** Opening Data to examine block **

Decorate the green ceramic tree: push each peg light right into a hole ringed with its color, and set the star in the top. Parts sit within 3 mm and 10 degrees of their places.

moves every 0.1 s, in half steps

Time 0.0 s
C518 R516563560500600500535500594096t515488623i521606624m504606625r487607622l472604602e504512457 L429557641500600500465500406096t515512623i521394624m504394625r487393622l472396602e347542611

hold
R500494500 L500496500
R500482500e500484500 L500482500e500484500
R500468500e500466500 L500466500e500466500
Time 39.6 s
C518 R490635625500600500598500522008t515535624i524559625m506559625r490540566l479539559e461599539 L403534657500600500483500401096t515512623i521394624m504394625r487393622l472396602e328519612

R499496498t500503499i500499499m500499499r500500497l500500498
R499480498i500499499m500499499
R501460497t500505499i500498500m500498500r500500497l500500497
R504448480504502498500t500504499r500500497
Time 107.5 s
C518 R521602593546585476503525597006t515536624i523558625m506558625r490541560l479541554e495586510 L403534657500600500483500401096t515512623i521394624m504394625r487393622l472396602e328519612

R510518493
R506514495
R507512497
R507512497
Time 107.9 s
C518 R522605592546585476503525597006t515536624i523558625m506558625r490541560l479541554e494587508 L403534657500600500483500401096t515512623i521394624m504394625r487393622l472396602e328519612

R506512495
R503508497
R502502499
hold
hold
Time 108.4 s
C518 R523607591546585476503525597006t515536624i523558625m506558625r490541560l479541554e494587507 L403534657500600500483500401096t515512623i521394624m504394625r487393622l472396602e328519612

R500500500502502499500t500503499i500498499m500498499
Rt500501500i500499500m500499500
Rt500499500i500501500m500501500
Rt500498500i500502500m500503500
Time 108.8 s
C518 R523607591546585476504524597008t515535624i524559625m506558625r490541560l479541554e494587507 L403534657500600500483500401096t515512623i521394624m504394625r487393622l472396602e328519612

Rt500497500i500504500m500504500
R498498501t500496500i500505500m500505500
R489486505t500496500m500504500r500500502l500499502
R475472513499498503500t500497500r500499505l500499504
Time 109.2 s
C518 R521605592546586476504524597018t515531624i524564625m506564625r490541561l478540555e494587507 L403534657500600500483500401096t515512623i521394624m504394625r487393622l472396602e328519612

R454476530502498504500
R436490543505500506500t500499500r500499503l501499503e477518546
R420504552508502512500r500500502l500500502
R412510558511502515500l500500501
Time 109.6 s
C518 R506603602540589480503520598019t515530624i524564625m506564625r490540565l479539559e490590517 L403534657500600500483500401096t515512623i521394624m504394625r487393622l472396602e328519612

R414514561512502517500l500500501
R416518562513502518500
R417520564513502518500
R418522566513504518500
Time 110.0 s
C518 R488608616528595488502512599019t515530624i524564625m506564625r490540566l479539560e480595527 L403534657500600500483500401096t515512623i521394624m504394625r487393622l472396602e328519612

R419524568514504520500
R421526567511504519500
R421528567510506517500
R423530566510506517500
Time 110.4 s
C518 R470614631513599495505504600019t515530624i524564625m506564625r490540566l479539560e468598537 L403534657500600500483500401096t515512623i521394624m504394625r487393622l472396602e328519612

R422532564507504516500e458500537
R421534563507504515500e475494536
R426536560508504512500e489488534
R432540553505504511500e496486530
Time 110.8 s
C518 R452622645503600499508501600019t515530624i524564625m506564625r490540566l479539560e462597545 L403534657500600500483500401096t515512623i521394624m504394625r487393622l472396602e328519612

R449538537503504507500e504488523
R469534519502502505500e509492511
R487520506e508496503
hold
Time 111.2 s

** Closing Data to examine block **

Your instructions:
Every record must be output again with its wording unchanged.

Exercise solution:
Decorate the green ceramic tree: push each peg light right into a hole ringed with its color, and set the star in the top. Parts sit within 3 mm and 10 degrees of their places.

moves every 0.1 s, in half steps

Time 0.0 s
C518 R516563560500600500535500594096t515488623i521606624m504606625r487607622l472604602e504512457 L429557641500600500465500406096t515512623i521394624m504394625r487393622l472396602e347542611

hold
R500494500 L500496500
R500482500e500484500 L500482500e500484500
R500468500e500466500 L500466500e500466500
Time 39.6 s
C518 R490635625500600500598500522008t515535624i524559625m506559625r490540566l479539559e461599539 L403534657500600500483500401096t515512623i521394624m504394625r487393622l472396602e328519612

R499496498t500503499i500499499m500499499r500500497l500500498
R499480498i500499499m500499499
R501460497t500505499i500498500m500498500r500500497l500500497
R504448480504502498500t500504499r500500497
Time 107.5 s
C518 R521602593546585476503525597006t515536624i523558625m506558625r490541560l479541554e495586510 L403534657500600500483500401096t515512623i521394624m504394625r487393622l472396602e328519612

R510518493
R506514495
R507512497
R507512497
Time 107.9 s
C518 R522605592546585476503525597006t515536624i523558625m506558625r490541560l479541554e494587508 L403534657500600500483500401096t515512623i521394624m504394625r487393622l472396602e328519612

R506512495
R503508497
R502502499
hold
hold
Time 108.4 s
C518 R523607591546585476503525597006t515536624i523558625m506558625r490541560l479541554e494587507 L403534657500600500483500401096t515512623i521394624m504394625r487393622l472396602e328519612

R500500500502502499500t500503499i500498499m500498499
Rt500501500i500499500m500499500
Rt500499500i500501500m500501500
Rt500498500i500502500m500503500
Time 108.8 s
C518 R523607591546585476504524597008t515535624i524559625m506558625r490541560l479541554e494587507 L403534657500600500483500401096t515512623i521394624m504394625r487393622l472396602e328519612

Rt500497500i500504500m500504500
R498498501t500496500i500505500m500505500
R489486505t500496500m500504500r500500502l500499502
R475472513499498503500t500497500r500499505l500499504
Time 109.2 s
C518 R521605592546586476504524597018t515531624i524564625m506564625r490541561l478540555e494587507 L403534657500600500483500401096t515512623i521394624m504394625r487393622l472396602e328519612

R454476530502498504500
R436490543505500506500t500499500r500499503l501499503e477518546
R420504552508502512500r500500502l500500502
R412510558511502515500l500500501
Time 109.6 s
C518 R506603602540589480503520598019t515530624i524564625m506564625r490540565l479539559e490590517 L403534657500600500483500401096t515512623i521394624m504394625r487393622l472396602e328519612

R414514561512502517500l500500501
R416518562513502518500
R417520564513502518500
R418522566513504518500
Time 110.0 s
C518 R488608616528595488502512599019t515530624i524564625m506564625r490540566l479539560e480595527 L403534657500600500483500401096t515512623i521394624m504394625r487393622l472396602e328519612

R419524568514504520500
R421526567511504519500
R421528567510506517500
R423530566510506517500
Time 110.4 s
C518 R470614631513599495505504600019t515530624i524564625m506564625r490540566l479539560e468598537 L403534657500600500483500401096t515512623i521394624m504394625r487393622l472396602e328519612

R422532564507504516500e458500537
R421534563507504515500e475494536
R426536560508504512500e489488534
R432540553505504511500e496486530
Time 110.8 s
C518 R452622645503600499508501600019t515530624i524564625m506564625r490540566l479539560e462597545 L403534657500600500483500401096t515512623i521394624m504394625r487393622l472396602e328519612

R449538537503504507500e504488523
R469534519502502505500e509492511
R487520506e508496503
hold
Time 111.2 s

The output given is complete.